We talked for a few minutes on the sunny porch. Мы немного постояли на освещенном вечерним солнцем крыльце.
"I've got a nice place here," he said, his eyes flashing about restlessly. - Недурное у меня тут пристанище, - сказал он, посверкивая глазами по сторонам.
Turning me around by one arm, he moved a broad flat hand along the front vista, including in its sweep a sunken Italian garden, a half acre of deep, pungent roses, and a snub-nosed motorboat that bumped the tide offshore. Слегка нажимая на мое плечо, чтобы заставить меня повернуться, он широким движением руки обвел открывающуюся с крыльца панораму, включая в нее итальянский, уступами расположенный сад, пол-акра пряно благоухающих роз и тупоносую моторную яхту, покачивающуюся в полосе прибоя.
"It belonged to Demaine, the oil man." - Я купил эту усадьбу у Демэйна, нефтяника.
He turned me around again, politely and abruptly. - Он снова нажал на мое плечо, вежливо, но круто поворачивая меня к двери.
"We'll go inside." - Ну, пойдем.
We walked through a high hallway into a bright rosy-colored space, fragilely bound into the house by French windows at either end. Мы прошли через просторный холл и вступили в сияющее розовое пространство, едва закрепленное в стенах дома высокими окнами справа и слева.
The windows were ajar and gleaming white against the fresh grass outside that seemed to grow a little way into the house. Окна были распахнуты и сверкали белизной на фоне зелени, как будто враставшей в дом.
A breeze blew through the room, blew curtains in at one end and out the other like pale flags, twisting them up toward the frosted wedding-cake of the ceiling, and then rippled over the wine-colored rug, making a shadow on it as wind does on the sea. Легкий ветерок гулял по комнате, трепля занавеси на окнах, развевавшиеся, точно бледные флаги, -то вдувал их внутрь, то выдувал наружу, то вдруг вскидывал вверх, к потолку, похожему на свадебный пирог, облитый глазурью, а по винно-красному ковру рябью бежала тень, как по морской глади под бризом.

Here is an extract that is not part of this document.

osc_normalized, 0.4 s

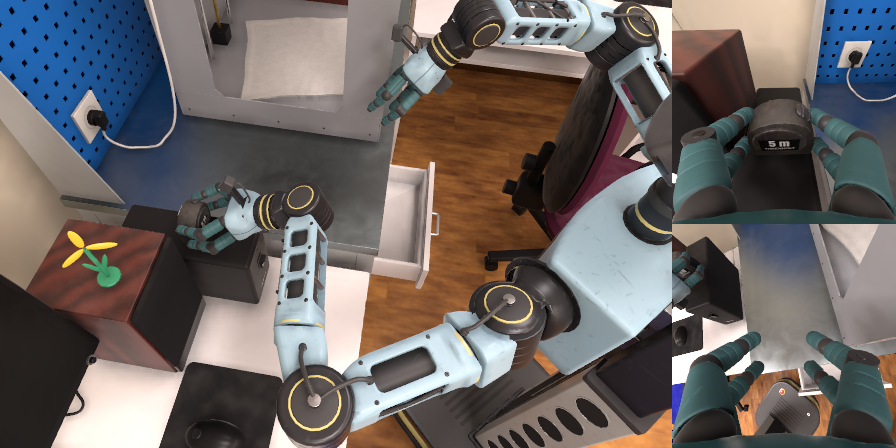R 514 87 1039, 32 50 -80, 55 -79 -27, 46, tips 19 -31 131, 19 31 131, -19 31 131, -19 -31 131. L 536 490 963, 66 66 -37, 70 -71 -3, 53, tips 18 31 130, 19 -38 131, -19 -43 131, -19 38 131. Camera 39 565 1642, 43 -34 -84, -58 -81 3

The only completely stationary object in the room was an enormous couch on which two young women were buoyed up as though upon an anchored balloon. Единственным неподвижным предметом в комнате была исполинская тахта, на которой, как на привязанном к якорю аэростате, укрылись две молодые женщины.

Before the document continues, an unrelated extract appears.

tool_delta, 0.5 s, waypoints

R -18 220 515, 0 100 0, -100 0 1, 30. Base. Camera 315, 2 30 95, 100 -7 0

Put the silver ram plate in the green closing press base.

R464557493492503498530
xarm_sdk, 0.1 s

They were both in white, and their dresses were rippling and fluttering as if they had just been blown back in after a short flight around the house. Их белые платья подрагивали и колыхались, как будто они обе только что опустились здесь после полета по дому.
I must have stood for a few moments listening to the whip and snap of the curtains and the groan of a picture on the wall.